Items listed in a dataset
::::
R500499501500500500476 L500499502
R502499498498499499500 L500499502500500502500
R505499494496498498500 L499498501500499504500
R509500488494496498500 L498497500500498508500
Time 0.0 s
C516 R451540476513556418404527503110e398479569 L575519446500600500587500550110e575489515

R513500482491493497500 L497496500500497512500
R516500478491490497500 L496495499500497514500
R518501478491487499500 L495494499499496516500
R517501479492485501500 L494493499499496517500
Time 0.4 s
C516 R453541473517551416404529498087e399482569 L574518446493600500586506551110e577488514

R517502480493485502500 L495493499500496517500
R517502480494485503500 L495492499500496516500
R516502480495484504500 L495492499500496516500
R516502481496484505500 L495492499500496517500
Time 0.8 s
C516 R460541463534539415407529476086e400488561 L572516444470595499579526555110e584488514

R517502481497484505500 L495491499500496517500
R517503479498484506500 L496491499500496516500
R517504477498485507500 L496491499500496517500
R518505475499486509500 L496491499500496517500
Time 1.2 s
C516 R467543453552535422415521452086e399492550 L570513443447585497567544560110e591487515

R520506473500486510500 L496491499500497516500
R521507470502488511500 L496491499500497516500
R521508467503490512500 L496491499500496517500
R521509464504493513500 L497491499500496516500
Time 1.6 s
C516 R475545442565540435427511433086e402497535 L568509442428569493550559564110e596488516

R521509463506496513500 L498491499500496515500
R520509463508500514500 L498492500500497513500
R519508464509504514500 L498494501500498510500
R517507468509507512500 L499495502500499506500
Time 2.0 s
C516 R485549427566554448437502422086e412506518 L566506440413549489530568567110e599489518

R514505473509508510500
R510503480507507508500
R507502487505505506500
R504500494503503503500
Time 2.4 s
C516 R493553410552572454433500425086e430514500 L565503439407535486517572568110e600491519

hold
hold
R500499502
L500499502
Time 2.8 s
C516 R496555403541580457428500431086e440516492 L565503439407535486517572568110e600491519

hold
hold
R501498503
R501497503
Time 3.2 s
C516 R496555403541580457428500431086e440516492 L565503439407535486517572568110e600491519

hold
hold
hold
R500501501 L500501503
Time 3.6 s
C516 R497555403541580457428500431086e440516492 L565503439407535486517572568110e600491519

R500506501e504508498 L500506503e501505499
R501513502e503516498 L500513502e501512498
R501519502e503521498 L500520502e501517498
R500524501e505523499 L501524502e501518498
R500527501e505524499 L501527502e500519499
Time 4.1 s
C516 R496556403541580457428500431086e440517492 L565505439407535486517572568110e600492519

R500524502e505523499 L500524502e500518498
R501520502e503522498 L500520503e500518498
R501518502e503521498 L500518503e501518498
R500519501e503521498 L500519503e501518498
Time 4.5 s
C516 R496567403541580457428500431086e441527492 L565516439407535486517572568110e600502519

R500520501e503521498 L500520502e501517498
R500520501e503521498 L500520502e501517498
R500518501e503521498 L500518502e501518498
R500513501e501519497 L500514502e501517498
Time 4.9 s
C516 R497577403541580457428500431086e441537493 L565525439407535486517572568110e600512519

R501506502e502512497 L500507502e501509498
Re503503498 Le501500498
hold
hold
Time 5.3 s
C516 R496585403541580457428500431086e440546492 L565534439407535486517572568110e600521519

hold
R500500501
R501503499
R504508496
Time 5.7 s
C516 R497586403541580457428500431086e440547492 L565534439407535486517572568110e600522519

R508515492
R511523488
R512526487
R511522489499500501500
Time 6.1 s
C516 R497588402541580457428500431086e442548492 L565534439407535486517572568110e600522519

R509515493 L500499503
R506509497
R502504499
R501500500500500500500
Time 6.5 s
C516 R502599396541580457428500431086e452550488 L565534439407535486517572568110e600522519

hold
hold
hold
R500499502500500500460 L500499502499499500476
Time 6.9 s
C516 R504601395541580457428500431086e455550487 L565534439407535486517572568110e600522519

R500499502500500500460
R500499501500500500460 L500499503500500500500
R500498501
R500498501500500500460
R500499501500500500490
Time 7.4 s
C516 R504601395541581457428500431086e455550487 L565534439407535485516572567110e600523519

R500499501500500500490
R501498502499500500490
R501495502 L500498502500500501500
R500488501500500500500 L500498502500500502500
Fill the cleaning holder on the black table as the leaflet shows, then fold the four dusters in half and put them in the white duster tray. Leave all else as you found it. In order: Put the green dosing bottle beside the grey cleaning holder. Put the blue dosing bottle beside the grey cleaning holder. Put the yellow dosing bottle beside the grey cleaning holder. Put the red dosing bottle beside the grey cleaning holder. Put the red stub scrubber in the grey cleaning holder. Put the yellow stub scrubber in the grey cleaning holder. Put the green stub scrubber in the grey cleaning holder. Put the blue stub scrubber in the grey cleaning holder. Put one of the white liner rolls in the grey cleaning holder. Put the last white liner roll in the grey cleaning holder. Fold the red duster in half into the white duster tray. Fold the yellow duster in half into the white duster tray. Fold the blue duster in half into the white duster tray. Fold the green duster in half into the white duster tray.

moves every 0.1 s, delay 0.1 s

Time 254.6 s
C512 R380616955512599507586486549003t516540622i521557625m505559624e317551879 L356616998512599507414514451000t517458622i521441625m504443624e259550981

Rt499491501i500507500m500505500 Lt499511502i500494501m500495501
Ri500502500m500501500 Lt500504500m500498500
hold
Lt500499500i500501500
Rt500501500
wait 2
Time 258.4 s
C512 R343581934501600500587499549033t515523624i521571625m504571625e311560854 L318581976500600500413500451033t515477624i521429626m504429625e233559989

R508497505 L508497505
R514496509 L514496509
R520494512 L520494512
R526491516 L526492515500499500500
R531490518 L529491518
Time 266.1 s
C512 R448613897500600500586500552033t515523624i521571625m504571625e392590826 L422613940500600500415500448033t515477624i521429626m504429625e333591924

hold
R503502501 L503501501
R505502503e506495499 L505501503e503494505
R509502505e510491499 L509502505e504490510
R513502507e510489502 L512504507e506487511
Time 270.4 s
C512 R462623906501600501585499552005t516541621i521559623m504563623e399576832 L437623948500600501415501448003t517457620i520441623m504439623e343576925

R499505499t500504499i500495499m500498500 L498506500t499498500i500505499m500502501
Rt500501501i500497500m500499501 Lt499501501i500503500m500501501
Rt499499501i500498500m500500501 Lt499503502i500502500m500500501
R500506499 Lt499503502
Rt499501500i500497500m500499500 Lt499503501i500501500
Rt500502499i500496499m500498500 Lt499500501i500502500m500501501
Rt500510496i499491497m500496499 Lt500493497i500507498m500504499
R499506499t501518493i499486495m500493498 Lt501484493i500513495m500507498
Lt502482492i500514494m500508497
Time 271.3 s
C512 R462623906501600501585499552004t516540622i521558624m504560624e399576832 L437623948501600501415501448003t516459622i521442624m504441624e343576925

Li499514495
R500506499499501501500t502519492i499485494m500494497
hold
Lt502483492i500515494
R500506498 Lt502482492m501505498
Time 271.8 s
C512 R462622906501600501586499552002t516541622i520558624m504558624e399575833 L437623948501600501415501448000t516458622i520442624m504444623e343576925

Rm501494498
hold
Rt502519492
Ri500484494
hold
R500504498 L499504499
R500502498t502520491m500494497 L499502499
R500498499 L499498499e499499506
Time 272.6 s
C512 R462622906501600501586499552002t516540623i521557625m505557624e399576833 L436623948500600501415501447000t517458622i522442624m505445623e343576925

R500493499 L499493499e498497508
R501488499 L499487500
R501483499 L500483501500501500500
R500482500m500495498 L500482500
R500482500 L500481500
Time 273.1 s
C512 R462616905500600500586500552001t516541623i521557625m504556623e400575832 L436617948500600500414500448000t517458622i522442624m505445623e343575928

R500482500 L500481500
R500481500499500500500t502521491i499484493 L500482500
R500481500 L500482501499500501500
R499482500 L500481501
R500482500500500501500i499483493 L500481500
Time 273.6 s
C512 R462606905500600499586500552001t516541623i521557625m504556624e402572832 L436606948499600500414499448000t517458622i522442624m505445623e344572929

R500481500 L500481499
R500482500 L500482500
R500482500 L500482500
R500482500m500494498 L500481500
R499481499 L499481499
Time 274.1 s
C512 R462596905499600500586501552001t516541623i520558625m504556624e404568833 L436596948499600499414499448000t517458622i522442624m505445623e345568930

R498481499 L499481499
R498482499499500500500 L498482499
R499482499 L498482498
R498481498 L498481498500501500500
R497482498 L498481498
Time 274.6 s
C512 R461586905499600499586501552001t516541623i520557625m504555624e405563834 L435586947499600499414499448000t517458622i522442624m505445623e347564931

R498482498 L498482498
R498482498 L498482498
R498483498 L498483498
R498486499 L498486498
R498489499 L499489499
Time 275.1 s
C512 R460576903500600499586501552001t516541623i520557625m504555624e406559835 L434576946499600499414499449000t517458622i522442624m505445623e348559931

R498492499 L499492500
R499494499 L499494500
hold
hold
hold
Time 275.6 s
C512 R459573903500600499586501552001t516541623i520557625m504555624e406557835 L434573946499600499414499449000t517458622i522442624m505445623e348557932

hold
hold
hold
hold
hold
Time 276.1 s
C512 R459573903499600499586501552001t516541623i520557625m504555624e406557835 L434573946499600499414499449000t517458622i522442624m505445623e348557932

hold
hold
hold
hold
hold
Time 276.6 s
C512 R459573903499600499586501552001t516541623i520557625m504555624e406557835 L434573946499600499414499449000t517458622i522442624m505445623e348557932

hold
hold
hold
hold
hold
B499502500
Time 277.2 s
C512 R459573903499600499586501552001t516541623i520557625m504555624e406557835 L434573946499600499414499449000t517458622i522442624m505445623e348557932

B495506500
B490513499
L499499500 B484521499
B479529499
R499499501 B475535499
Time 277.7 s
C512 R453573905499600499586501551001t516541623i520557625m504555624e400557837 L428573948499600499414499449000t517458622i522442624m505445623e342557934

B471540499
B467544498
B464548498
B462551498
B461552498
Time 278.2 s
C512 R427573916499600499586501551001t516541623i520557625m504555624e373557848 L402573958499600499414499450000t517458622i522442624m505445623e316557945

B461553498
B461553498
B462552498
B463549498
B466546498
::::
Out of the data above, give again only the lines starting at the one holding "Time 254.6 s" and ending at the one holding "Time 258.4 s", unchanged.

Time 254.6 s
C512 R380616955512599507586486549003t516540622i521557625m505559624e317551879 L356616998512599507414514451000t517458622i521441625m504443624e259550981

Rt499491501i500507500m500505500 Lt499511502i500494501m500495501
Ri500502500m500501500 Lt500504500m500498500
hold
Lt500499500i500501500
Rt500501500
wait 2
Time 258.4 s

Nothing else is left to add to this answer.